A questionnaire surveying the pre-, intra- and postoperative regimen was send to hospitals in Germany, Austria and Switzerland specialized in reconstructive microsurgery (Table 1 [Tab. 1] and Table 2 [Tab. 2]). The questionnaire addressed the management of pre-, peri- and postoperative treatment of patients undergoing free flap reconstruction performed by plastic and reconstructive surgeon in german speaking countries. Completion of the survey was voluntary. Monetary compensation was not provided. The microsurgeons were interrogated on several anticoagulant, rheologic and antiplatelet medications. We asked for their dosage, frequency of application and interval from onset of application to start of the surgical procedure, the intraoperative regimen (application at the following time points: procedure start, -end, -start and -end, during the whole procedure, for vessel flushing before anastomosis, immediate after the anastomosis), and postoperative regimen. The following antithrombotic medications were prompted: aspirin, unfractioned heparin, dalteparin (Fragmin® 4 ml/10 ml – Multidose, Fragmin P® 2,500 IU, Fragmin P forte® 5,000 IU), enoxaparin (Clexane® 20/40 mg, Lovenoxm 20/40 mg), nadroparin (Fraxiparin® 0.1–1 ml resp. 1,000–10,000 IU), dextran and hydroxyethyl starch (HES 6%/10%).


Results

Out of 79 departments addressed, 33 surveys were returned successfully. This represents a response rate of 42%. The correlation between flap survival and regime of anticoagulation was not subject of this study. As expected the returned surveys for pre-, peri- and postoperative anticoagulation management showed a range of variability regarding the time of application and as well the medication used.

Preoperative treatment

Four different anticoagulative agents including aspirin 100 mg, dalteparin 2,500 IU (Fragmin P®), enoxaparin (Clexane®) and prednisolon 250 mg (Solu Decortin®) are used to prevent thrombosis without considering differences in duration of treatment. Enoxaprin and dalteparin were identified as the predominantly used agents. 49% of the departments perform preoperative anticoagulation and start their management 12 hrs before surgical intervention (n=16 out of 33). The majority of institutions (56.25%) (n=9 out of 16) use enoxaparin 2,000 IU (Clexane®) as anticoagulant while 43.75% (n=7 out of 16) use dalteparin 2,500 IU (Fragmin P®). In one department aspirin at a dosage of 100 mg (acetylsalicyclic acid) is applied in combination with enoxaparin while in another prednisolon 250 mg is applied in combination with dalteparin. None of the participants use unfractioned heparin, HES 6%, HES 10% (hydroxyethyl starch 60/100 g/l) or dextrane for preoperative anticoagulation. 51.5% of the departments (n=17 out of 33) do not utilize any preoperative anticoagulative treatment (see Figure 1 [Fig. 1]).

Intraoperative treatment

For intraoperative management unfractioned heparin, HES 6% and 10%, low molecular weight dextran (dextran-40) and aspirin are used as anticoagulative agents (see Figure 2 [Fig. 2]).

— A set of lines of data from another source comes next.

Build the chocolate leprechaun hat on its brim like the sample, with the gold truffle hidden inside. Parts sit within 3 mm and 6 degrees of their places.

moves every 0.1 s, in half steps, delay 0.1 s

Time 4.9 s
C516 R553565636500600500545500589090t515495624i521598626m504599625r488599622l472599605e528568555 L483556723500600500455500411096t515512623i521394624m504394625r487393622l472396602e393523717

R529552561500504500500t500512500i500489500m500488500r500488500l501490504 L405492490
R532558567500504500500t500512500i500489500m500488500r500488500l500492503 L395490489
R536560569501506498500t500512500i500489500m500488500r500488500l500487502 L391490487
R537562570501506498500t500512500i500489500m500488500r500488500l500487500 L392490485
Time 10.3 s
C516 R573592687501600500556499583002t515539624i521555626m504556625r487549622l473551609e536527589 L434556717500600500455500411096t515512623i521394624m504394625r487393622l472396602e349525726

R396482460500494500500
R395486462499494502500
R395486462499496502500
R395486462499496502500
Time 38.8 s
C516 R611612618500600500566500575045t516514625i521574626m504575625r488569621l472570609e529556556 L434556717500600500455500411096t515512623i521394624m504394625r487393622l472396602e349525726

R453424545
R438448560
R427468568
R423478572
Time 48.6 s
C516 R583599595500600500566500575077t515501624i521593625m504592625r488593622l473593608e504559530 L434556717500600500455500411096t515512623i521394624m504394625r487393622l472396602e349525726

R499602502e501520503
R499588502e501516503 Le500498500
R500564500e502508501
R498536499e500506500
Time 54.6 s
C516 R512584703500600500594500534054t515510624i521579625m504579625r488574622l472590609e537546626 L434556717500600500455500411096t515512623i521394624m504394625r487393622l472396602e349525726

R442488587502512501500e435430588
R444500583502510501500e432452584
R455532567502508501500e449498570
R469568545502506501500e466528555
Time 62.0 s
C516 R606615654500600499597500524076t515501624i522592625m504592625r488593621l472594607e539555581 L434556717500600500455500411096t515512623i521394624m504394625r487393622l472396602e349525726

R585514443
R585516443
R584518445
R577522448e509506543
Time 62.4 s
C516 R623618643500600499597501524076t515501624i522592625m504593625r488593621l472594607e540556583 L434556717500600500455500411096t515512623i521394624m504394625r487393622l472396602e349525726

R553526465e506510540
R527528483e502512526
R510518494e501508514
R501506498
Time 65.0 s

26 out of 33 departments reported the use of intraoperative anticoagulation indicating 79.8% whereas 21.2% (n=7 out of 33) do not use any anticoagulative medication.

Differences regarding time of application could be observed concerning unfractioned heparin (see Figure 3 [Fig. 3]). In 16 departments unfractioned heparin is used for flushing the vessels before performing the anastomosis with a concentration ranging from 5 to 100 IU/ml. 6 departments apply an additional bolus of unfractioned heparin intravenously after completion of the anastomosis in a dosage ranging from 1,000 IU to 5,000 IU, whereas 4 participants administer unfractioned heparin in a dosage from 1,000 IU to 5,000 IU i.v. only after completion of the anastomosis.

One participant flushes the vessels only in the case of complicated or fragile anastomosis or when thrombus formation occurs.

Another participant administers unfractioned heparin in a dosage of 10,000 IU/24 h during the procedure. 4 departments extend the heparin application via perfusor syringe pump with a dosage rate of 10,000 IU/24 h, 15,000 IU/24 h and 20,000 IU/24 h for 5 respectively 7 days after the operation.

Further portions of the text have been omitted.